From the Sahara of North Africa to Taklimakan in China, one-third of the land area is covered by deserts. Why is there a shortage?
The first is because of the huge consumption. Sand is one of the most important commodities in the world with the smallest appreciation space. It is the most consumed raw material besides water, and it is also an indispensable resource in daily life. Sand is needed to build roads, bridges, and trains. There is sand in the raw materials for glass production, and even the production of chips cannot be separated from sand.
It is not yet possible to accurately monitor the global use of sand, but since the construction industry is the largest consumer of sand, it is possible to infer the consumption of sand from the use of cement.

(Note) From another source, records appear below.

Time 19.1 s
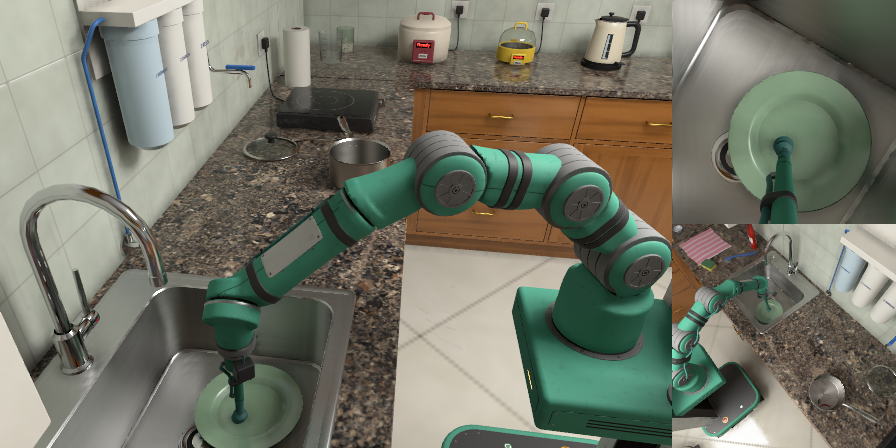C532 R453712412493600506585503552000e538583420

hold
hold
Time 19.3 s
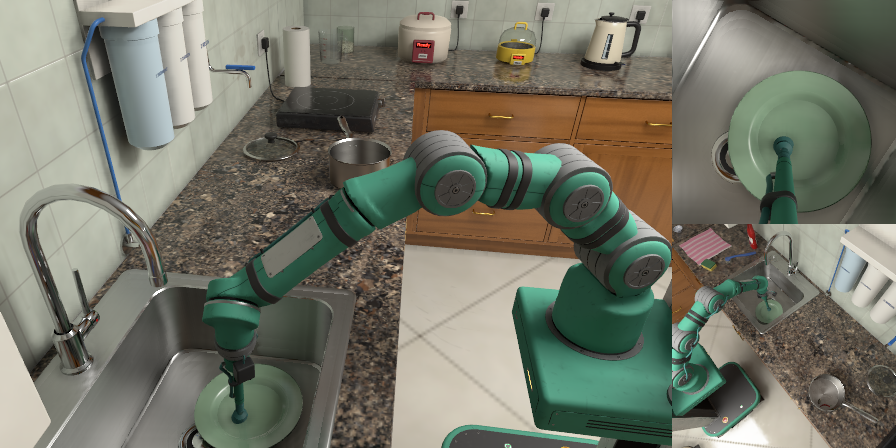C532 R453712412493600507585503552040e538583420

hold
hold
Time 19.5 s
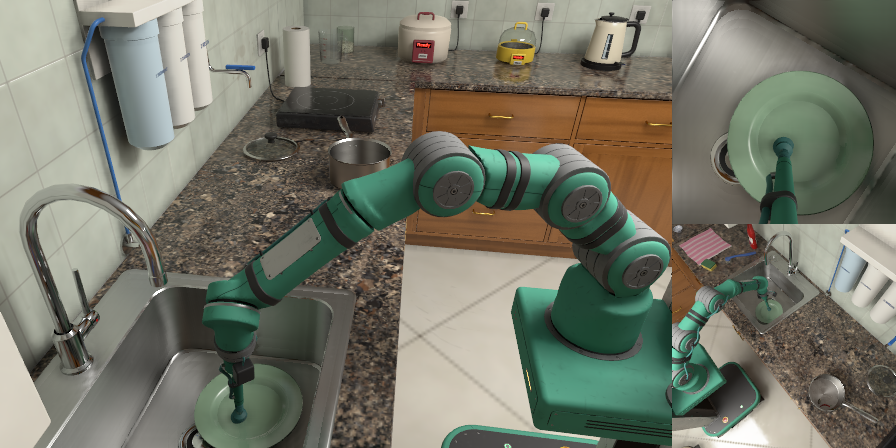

Today, the world consumes about 4.1 billion tons of cement every year, and the amount of sand used is 10 times that of cement. In other words, in construction projects alone, the world will lose more than 40-50 billion tons of sand every year, enough to build a 27-meter-high and 27-meter-wide wall around the earth, far exceeding the consumption of fossil fuels. .
The rapid development of industrialization and urbanization has led to the continuous increase in the use of sand
In addition to the construction industry, the popularity of household electrical equipment such as smart phones and laptops has increased the demand for glass screens, and the global large-scale new crown vaccine production plan will increase the demand for glass bottles in the next two years to 2 billion. Demand for sand.

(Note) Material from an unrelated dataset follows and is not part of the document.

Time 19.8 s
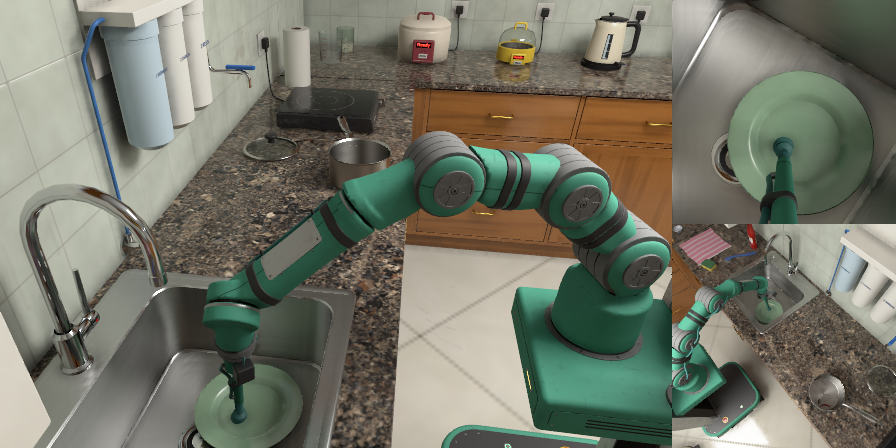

Second, not all sand can meet production needs. The sand in the desert is small and round, and has a high alkali content. It is difficult to use for concrete without treatment. More ideally, it is the angular sand formed by the erosion of flowing water on the seabed, coastline, quarry or riverbed. Because of this, the UAE, a Middle Eastern country where half of the country is deserted, also imports sand from abroad every year.
In theory, sand is a renewable resource, but the rate of global sand consumption has tripled in the past 20 years, which has exceeded the rate at which rocks can form sand through weathering and water erosion.
Scientists point out that the shortage of sand has become one of the biggest challenges facing sustainable development in the 21st century. Pascal Peduzzi, a climate scientist at the United Nations Environment Programme (UNEP) and director of the Geneva Global Resource Information Database (GRID), described the governance of global sand resources as looking at the “elephant in the room.” Many people think that sand is not Everywhere, I never thought that there would be an exhausting day. But if no action is taken, this situation may happen in the next ten years.
UNEP predicts that by 2030, the global annual demand for gravel will be close to 50 billion tons. Some scholars believe that sand is likely to become an important strategic resource for all countries in the future.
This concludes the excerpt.